First of all, keep in mind that the bulb having a high resistance and dissipate more power in the circuit (no matter series or parallel) will glow brighter. In other words, the brightness of the bulb depends on voltage, current (V x I = Power) as well as resistance.

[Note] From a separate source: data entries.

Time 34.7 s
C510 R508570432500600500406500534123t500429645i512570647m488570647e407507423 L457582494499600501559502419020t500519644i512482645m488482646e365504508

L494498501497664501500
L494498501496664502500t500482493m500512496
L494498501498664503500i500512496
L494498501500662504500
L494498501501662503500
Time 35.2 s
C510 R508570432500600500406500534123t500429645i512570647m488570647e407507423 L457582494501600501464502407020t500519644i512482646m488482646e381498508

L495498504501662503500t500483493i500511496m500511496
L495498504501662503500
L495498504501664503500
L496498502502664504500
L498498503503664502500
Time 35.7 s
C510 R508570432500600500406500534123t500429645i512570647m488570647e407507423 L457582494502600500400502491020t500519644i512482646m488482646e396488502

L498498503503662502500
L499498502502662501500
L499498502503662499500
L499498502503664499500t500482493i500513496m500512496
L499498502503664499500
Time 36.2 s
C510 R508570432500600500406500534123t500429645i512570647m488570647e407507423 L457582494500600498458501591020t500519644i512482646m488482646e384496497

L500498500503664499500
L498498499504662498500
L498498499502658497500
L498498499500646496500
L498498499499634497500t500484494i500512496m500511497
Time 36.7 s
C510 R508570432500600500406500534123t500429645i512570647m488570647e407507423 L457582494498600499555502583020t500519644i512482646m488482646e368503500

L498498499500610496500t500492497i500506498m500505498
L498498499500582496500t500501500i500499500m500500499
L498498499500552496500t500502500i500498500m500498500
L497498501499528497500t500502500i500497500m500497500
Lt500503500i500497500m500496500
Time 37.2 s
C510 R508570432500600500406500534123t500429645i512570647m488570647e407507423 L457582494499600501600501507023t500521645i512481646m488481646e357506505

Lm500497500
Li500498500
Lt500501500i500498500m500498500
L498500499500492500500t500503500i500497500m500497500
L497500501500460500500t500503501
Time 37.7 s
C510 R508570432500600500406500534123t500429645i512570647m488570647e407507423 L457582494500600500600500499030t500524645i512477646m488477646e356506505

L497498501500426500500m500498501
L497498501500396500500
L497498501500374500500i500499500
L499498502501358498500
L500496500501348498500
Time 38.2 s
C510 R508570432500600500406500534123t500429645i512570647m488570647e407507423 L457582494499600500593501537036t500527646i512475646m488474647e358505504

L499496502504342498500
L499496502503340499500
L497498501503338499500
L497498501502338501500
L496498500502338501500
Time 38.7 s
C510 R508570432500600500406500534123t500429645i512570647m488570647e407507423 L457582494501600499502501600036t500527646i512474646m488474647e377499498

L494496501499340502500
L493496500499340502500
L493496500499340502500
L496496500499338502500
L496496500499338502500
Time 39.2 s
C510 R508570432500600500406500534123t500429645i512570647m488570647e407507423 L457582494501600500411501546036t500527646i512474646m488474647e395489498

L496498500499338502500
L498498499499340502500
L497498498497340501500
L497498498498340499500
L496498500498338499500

Also, keep in mind that power dissipated in Watts is not the unit of brightness. Unit of brightness is lumens (denoted by lm which is SI derived unit of luminous flux) also known as candela (base unit of luminous intensity). But the light brightness is directly proportional to the bulb wattage. That’s why the more wattage a bulb is using will glow brighte

When Bulbs are Connected in Series

Ratings of bulbs Wattage are different and connected in a series circuit:

Suppose we have two bulbs each of 80W (Bulb 1) and 100W (Bulb 2), rated voltages of both bulbs are 220V and connected in series with a supply voltage of 220V AC. In that case, the bulb with high resistance and more power dissipation will glow brighter than the other one. i.e. 80W Bulb (1) will glow brighter and bulb (2) of 100W will dimmer in series connection. In short, In series, both bulbs have the same current flowing through them. The bulb with the higher resistance will have a greater voltage drop across it and therefore have a higher power dissipation and brightness.How? Let see the below calculations and examples.

Power

P = V x I or P = I² R or P = V²/R

Now, the resistance of Bulb 1 (80W);

We know that current is same and voltage are additive in a series circuit but the rated voltage of bulbs are 220V. i.e.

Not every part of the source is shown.